Visibility in Polygonal Environments with Holes: Finding Best Spots for Hiding and Surveillance

Visibility plays an important role for decision making in cluttered, uncertain environments. This paper considers the problem of identifying optimal hiding spots for an agent against line-of-sight detection by an adversary whose location is unknown. We consider environments modeled as polygons with holes. We develop a set of mathematical tools for reasoning about visibility as a function of position and rely on non-smooth analysis to formally characterize the regularity properties of various visibility-based metrics. These metrics are non-smooth and non-convex, so off-the-shelf optimization algorithms can only guarantee convergence to Clarke critical points. To address this, the proposed Normalized Descent algorithm leverages the structure of non-smooth points in visibility problems and introduces randomness to escape saddle points. Our technical analysis allows for the non-monotonic decrease in the visibility metric and strengthens the algorithm guarantees, ensuring convergence to local minima with high probability. Simulations on two hide-and-seek scenarios showcase the effectiveness of the proposed approach.

💡 Research Summary

This paper tackles the problem of finding optimal hiding or surveillance locations for an autonomous agent operating in a polygonal environment that may contain multiple holes (obstacles), when the adversary’s position is unknown. The authors first formalize visibility as a set‑valued map S that assigns to each point x in the free space F the visibility polygon S(x) consisting of all points that are line‑of‑sight reachable from x. Because the visibility polygon changes abruptly when the observer passes certain critical points—called “anchors,” which are vertices of obstacles that cause a discontinuous change in the visible region—the visibility‑based cost functions are inherently non‑smooth and non‑convex.

To analyze such functions, the paper introduces two novel notions: µ‑local Lipschitzness and µ‑directional derivatives. µ‑local Lipschitzness measures how the symmetric difference of two visibility sets varies with respect to a reference measure µ (typically the Lebesgue measure), while the µ‑directional derivative quantifies the rate of change of that symmetric difference along a direction. These concepts allow the authors to rigorously define generalized gradients (Clarke sub‑differentials) for visibility‑based metrics such as total visible area, the number of points visible within a limited field‑of‑view, or the expected detection probability assuming a uniformly distributed adversary.

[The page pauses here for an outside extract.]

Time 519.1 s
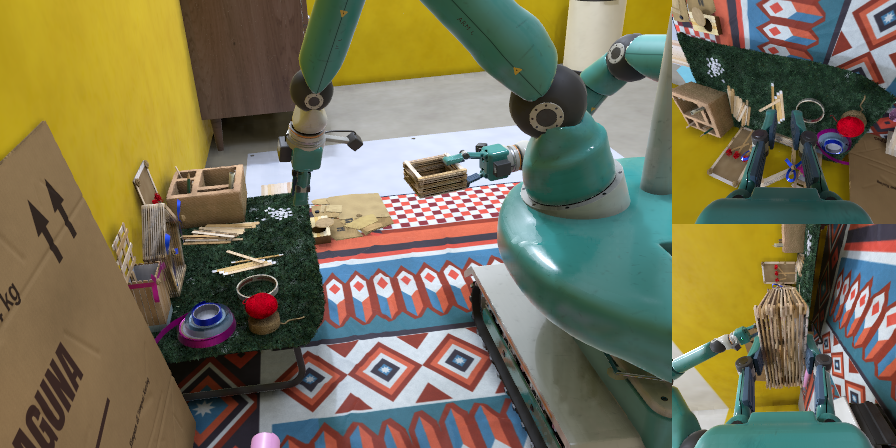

The core algorithmic contribution is the Normalized Descent (NorCenT) method. The original constrained problem (stay inside F) is turned into an unconstrained one by adding a penalty term based on the distance to F. At each iteration, a generalized gradient g ∈ ∂J̃(x) is computed, normalized to a unit direction d = g/‖g‖, and a unit‑step update x←proj_F(x − d) is performed. Because the gradient may vanish near non‑smooth points, the algorithm injects random directions with a small probability p_rand, yielding a stochastic step d←(1−p_rand) d + p_rand u, where u is a uniformly random unit vector. This randomness enables the method to escape saddle points and non‑isolated Clarke stationary points that would trap deterministic schemes.

Theoretical analysis shows that, under the µ‑regularity assumptions, the generalized gradient is bounded and the normalized flow is Lipschitz continuous. Moreover, with any p_rand > 0, the stochastic process converges almost surely to a local minimum of the visibility metric, rather than merely to a Clarke critical point. The proof leverages martingale convergence arguments and does not require the strong third‑order differentiability conditions that appear in earlier works on normalized gradient flows.

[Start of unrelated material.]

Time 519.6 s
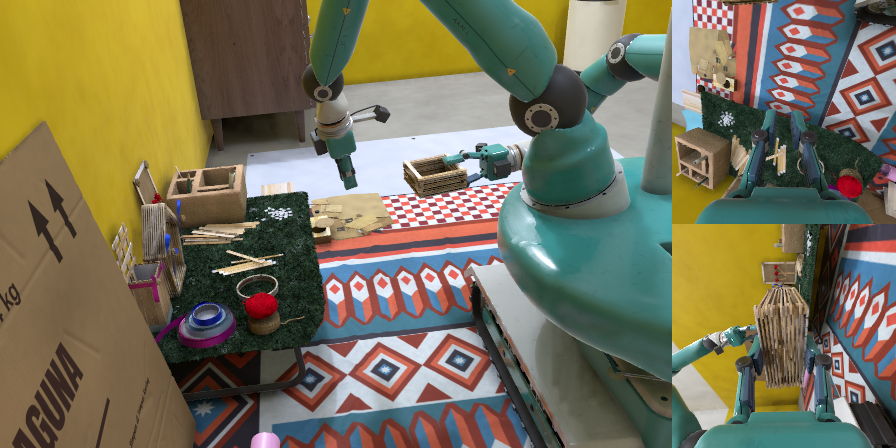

Empirical validation is performed on two hide‑and‑seek scenarios. In the first, a human explorer tries to hide from a drone equipped with a 360° camera in a mountainous terrain modeled as a polygon with holes. The NorCenT algorithm rapidly reduces the visible area by about 70 % within a few iterations, outperforming sampling‑based guard placement methods both in solution quality and computational effort. In the second scenario, a robot searches for other robots inside a multi‑room indoor environment with furniture obstacles, using a limited 90° field‑of‑view and a range of 10 m. The algorithm minimizes the expected detection probability, achieving a drop from 0.15 to 0.03 in under ten seconds, again beating baseline gradient descent and graph‑based approaches.

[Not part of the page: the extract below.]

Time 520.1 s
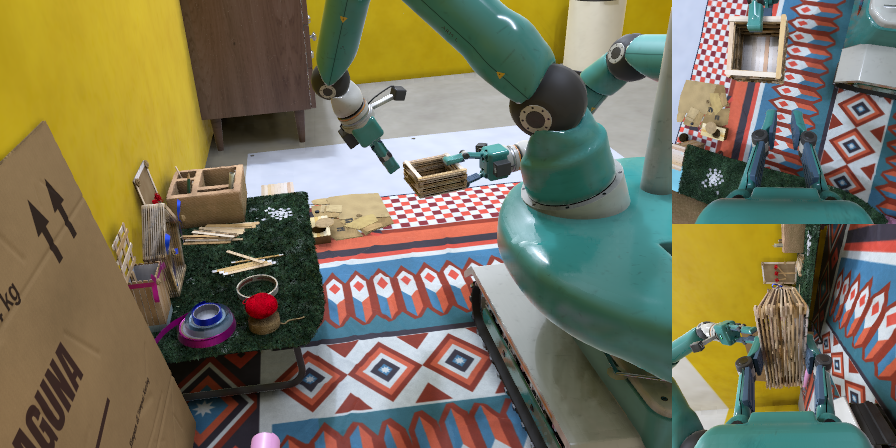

In summary, the paper provides a mathematically rigorous framework for handling non‑smooth visibility metrics, introduces µ‑based regularity tools, and proposes a practical stochastic normalized descent algorithm that provably converges to meaningful local minima. The work bridges computational geometry, non‑smooth analysis, and optimization, offering a solid foundation for future extensions to three‑dimensional spaces, dynamic obstacles, and hybrid learning‑based strategies.